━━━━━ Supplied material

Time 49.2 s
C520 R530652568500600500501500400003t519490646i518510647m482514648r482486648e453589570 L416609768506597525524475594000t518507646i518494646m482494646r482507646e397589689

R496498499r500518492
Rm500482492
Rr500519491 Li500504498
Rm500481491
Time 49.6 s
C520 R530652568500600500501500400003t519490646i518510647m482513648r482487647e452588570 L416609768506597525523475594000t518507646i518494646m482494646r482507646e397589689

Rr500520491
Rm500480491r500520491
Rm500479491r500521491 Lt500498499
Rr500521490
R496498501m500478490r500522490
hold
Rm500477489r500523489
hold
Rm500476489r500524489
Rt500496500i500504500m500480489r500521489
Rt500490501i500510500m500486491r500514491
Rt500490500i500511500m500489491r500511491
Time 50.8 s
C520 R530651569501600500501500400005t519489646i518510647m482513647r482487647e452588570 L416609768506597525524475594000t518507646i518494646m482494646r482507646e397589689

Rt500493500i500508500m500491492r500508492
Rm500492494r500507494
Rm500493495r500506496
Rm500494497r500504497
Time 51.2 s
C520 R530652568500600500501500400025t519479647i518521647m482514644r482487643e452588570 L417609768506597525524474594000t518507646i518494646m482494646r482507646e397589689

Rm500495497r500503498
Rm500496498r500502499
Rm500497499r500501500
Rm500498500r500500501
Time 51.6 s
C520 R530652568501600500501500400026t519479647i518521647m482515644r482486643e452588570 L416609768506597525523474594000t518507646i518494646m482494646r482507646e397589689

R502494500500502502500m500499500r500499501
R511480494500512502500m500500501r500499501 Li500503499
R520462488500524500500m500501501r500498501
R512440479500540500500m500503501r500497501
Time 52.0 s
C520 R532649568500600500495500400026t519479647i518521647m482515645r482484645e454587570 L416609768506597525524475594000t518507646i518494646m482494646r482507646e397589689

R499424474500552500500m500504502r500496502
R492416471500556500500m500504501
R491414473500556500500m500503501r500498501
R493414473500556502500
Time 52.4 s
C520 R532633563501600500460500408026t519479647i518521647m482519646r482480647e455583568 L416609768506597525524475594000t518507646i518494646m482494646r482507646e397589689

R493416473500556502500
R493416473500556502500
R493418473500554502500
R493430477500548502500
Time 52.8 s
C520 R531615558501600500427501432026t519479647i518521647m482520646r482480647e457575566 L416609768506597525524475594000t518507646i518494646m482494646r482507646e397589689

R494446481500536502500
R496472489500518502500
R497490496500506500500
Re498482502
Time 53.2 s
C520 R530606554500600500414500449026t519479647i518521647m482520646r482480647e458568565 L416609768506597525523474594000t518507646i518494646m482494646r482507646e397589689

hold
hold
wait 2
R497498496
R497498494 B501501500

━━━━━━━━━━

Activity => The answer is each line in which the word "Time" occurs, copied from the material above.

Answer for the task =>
Time 49.2 s
Time 49.6 s
Time 50.8 s
Time 51.2 s
Time 51.6 s
Time 52.0 s
Time 52.4 s
Time 52.8 s
Time 53.2 s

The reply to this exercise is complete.